An unemployed British computer administrator will fight U.S. efforts to extradite him in what authorities are calling the largest-ever successful hacking into American military networks, his attorney said yesterday.
Gary McKinnon, 36, of London was indicted Tuesday in federal courts in Virginia and New Jersey on eight counts of computer-related crimes. They included break-ins over 12 months at 92 U.S. military and NASA networks across 14 states, including two at the Pentagon. Mr. McKinnon also was accused of hacking into the networks of six private companies and organizations.
Mr. McKinnon, known on the Internet as "SOLO," remains free although he was briefly held by British authorities, U.S. Attorney Paul McNulty said. He said the Justice Department will seek to extradite Mr.

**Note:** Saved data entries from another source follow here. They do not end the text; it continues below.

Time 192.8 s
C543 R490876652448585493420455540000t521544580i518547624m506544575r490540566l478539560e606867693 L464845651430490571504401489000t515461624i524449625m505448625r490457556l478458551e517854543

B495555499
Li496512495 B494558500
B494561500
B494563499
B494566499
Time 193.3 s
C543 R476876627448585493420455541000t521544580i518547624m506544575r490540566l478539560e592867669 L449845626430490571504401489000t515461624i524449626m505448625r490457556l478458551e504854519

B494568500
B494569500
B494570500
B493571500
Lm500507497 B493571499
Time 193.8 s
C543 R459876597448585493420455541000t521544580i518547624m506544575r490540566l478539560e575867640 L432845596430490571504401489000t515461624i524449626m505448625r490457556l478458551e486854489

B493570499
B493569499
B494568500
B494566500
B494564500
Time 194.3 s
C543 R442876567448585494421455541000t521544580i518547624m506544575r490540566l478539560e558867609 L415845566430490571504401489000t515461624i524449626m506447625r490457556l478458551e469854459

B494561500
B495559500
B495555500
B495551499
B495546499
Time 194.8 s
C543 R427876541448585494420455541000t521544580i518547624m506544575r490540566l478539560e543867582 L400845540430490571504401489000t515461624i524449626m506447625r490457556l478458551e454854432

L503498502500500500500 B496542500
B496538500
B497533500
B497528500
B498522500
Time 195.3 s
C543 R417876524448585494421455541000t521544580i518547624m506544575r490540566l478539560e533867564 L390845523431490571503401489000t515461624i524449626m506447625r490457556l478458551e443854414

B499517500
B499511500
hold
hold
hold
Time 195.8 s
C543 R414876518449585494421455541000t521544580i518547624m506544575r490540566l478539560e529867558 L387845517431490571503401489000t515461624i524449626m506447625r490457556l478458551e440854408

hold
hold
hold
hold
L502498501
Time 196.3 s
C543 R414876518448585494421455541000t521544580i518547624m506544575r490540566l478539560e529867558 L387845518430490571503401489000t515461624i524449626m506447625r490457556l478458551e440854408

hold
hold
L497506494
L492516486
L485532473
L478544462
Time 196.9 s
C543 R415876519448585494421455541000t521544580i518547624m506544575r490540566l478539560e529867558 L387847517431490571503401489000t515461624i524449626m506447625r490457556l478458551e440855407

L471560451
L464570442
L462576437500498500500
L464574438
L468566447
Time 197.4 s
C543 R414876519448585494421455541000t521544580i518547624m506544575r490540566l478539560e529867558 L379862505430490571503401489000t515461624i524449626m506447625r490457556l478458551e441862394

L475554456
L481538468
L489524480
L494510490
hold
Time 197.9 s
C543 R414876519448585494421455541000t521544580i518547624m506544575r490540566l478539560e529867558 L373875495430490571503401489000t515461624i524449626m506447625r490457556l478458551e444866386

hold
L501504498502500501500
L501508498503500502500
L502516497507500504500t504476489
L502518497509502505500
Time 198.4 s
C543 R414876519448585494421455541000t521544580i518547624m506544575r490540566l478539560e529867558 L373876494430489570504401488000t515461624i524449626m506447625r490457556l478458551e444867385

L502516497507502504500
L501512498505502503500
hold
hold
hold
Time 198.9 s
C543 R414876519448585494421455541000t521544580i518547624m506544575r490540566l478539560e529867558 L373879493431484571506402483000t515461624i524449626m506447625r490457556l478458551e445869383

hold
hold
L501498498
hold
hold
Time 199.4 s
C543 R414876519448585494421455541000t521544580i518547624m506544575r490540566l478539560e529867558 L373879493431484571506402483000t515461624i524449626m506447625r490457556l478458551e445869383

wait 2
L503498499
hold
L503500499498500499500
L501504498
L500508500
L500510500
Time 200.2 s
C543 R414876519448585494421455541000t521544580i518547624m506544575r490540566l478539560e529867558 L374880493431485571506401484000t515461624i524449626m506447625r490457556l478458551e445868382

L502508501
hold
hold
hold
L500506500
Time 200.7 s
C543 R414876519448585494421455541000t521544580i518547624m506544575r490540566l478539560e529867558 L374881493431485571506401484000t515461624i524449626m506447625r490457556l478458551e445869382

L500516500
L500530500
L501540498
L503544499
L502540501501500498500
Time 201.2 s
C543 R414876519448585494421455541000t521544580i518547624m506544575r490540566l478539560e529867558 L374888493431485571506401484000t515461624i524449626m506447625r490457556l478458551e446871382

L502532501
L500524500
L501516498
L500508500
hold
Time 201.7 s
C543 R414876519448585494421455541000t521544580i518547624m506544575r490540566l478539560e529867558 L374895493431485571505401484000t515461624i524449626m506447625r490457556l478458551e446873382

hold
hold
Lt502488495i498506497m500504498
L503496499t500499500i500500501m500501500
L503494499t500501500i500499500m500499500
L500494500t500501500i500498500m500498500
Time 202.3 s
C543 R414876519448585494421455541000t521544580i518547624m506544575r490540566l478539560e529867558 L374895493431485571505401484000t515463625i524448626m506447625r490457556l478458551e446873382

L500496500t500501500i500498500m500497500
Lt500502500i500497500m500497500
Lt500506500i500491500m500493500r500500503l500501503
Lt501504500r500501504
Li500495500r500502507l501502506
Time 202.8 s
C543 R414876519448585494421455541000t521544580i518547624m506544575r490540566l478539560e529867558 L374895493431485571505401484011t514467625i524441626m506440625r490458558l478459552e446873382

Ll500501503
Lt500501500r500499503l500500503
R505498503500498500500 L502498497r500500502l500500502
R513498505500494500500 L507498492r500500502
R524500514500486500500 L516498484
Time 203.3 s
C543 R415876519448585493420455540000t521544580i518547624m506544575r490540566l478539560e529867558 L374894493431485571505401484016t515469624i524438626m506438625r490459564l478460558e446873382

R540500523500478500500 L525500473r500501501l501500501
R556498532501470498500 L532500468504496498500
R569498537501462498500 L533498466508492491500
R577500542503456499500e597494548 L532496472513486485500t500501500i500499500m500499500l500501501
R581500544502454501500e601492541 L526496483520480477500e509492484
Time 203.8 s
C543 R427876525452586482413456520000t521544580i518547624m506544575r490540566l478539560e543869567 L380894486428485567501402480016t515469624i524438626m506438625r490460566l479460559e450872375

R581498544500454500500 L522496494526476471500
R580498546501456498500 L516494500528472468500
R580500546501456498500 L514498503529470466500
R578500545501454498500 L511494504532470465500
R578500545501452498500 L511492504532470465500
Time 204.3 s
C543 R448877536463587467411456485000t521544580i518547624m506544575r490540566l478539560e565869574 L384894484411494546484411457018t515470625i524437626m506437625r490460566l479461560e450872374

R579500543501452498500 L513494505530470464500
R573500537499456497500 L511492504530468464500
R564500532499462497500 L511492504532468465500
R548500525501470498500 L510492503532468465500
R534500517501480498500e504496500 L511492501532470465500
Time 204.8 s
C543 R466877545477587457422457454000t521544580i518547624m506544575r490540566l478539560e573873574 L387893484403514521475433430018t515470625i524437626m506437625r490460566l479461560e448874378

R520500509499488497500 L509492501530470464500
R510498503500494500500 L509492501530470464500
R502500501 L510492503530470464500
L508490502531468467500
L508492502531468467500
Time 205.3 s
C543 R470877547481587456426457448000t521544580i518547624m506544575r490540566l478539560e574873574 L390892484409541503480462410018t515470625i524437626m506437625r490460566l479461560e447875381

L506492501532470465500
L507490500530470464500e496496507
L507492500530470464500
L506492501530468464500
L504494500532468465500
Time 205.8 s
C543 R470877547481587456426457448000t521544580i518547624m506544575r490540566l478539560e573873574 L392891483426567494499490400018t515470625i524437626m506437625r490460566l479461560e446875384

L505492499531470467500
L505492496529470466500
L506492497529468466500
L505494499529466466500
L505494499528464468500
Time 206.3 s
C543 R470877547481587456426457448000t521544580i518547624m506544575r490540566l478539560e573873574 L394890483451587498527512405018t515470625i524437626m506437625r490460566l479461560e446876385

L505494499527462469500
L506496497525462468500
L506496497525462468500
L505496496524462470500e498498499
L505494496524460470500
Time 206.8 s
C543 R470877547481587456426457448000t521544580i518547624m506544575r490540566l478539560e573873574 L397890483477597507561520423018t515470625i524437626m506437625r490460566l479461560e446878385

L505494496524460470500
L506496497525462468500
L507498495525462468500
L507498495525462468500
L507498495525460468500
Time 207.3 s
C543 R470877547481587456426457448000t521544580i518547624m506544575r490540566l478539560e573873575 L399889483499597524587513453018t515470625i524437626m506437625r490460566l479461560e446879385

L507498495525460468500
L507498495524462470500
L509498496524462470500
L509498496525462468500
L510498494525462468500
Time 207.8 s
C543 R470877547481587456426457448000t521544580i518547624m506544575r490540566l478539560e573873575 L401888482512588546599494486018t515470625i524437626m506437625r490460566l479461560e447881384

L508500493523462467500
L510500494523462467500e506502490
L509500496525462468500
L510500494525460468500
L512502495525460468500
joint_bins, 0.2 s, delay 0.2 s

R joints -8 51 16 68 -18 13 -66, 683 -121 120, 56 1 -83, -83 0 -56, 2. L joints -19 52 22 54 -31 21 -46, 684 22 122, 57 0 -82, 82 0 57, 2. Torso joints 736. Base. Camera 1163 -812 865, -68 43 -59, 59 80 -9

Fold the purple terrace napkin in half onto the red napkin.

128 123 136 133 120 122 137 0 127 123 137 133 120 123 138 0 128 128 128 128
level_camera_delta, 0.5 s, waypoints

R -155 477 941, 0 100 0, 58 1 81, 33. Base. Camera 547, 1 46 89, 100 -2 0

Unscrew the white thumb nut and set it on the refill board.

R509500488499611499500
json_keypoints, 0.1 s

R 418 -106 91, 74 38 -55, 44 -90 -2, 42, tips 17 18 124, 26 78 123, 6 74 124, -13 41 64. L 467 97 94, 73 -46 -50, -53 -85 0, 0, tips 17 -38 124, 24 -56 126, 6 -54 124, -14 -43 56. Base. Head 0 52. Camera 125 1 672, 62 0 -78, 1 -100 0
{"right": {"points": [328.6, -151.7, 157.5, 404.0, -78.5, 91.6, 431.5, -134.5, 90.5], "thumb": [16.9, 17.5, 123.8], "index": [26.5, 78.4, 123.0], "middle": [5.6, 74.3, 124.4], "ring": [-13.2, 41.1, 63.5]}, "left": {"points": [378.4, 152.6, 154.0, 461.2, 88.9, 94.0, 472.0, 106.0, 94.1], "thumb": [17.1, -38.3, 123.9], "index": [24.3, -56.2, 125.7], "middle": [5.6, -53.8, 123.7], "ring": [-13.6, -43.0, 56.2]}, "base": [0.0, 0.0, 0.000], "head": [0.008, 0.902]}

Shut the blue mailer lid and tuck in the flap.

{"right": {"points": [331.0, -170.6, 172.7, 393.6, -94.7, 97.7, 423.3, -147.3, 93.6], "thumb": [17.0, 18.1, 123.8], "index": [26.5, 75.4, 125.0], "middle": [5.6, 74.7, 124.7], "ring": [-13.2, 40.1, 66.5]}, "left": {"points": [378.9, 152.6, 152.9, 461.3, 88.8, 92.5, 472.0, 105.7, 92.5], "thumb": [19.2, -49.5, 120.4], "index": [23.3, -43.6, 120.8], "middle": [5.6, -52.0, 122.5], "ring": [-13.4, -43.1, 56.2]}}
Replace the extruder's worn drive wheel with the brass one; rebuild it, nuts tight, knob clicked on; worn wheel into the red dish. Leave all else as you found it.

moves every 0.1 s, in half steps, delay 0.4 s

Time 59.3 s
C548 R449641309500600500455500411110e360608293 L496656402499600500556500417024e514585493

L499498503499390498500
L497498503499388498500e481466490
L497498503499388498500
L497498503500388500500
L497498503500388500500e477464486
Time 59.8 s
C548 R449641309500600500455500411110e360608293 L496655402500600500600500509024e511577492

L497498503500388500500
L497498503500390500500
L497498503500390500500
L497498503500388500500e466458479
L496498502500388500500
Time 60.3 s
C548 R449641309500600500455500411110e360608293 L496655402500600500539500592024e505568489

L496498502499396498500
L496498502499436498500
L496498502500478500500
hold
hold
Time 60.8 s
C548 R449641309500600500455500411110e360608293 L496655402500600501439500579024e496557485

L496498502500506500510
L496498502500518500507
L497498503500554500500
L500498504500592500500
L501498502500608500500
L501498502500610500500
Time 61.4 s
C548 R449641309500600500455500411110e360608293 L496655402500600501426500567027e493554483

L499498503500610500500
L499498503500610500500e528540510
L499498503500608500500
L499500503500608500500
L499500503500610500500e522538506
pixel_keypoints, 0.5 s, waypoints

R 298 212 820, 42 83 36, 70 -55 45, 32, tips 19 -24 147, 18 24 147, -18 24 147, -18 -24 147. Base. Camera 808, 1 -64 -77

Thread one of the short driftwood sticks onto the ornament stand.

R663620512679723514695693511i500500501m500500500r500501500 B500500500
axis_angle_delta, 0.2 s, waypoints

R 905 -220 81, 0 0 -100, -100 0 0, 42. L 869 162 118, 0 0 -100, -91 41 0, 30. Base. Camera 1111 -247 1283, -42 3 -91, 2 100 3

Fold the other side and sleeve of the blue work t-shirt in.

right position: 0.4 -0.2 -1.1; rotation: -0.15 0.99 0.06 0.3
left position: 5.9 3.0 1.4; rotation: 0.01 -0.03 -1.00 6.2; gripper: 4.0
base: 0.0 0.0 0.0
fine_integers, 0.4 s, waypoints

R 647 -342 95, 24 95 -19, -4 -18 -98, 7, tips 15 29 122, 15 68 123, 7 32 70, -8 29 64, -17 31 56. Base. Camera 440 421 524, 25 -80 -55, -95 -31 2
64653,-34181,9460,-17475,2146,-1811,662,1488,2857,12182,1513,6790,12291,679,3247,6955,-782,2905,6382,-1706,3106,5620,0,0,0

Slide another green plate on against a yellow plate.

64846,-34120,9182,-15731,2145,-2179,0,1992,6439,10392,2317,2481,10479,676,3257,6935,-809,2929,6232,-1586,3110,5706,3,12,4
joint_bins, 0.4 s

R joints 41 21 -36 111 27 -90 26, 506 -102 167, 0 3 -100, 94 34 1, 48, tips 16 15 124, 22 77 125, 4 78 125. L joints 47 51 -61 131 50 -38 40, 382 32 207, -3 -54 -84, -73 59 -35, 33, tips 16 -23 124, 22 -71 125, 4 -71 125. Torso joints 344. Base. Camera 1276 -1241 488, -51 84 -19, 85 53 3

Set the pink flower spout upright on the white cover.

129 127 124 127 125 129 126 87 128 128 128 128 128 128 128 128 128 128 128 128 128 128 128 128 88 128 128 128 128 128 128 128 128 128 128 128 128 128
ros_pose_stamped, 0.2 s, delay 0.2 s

McKinnon, a rare move in international hacking cases.
Solicitor Karen Todner accused U.S. prosecutors of a "political" motivation in seeking extradition, saying in a statement that it was "proposed to make an example of Mr. McKinnon." Miss Todner said British authorities have the opportunity to charge Mr. McKinnon and try him in England.
Her statement stopped short of professing Mr. McKinnon's innocence, although she added: "We also wish to emphasize on behalf of Mr. McKinnon that he has no terrorist links whatsoever."
Mr. McKinnon was charged in "the biggest hack of military computers ever, at least ever detected," Mr. McNulty said.
He estimated the damage, including the cost to reinstall software on the affected computers, at $900,000.
Officials said they intend to prosecute Mr. McKinnon separately in Virginia and New Jersey. Mr. McKinnon faces up to 10 years in prison plus fines of $250,000 on each of eight counts, Mr. McNulty said.
Using automated software available on the Internet, Mr. McKinnon used his home computer to scan tens of thousands of computers on U.S. military networks, looking for ones that might have flaws in the Microsoft Windows NT operating system, Mr. McNulty said. Many of the computers he broke into were protected by easy-to-guess passwords, investigators said.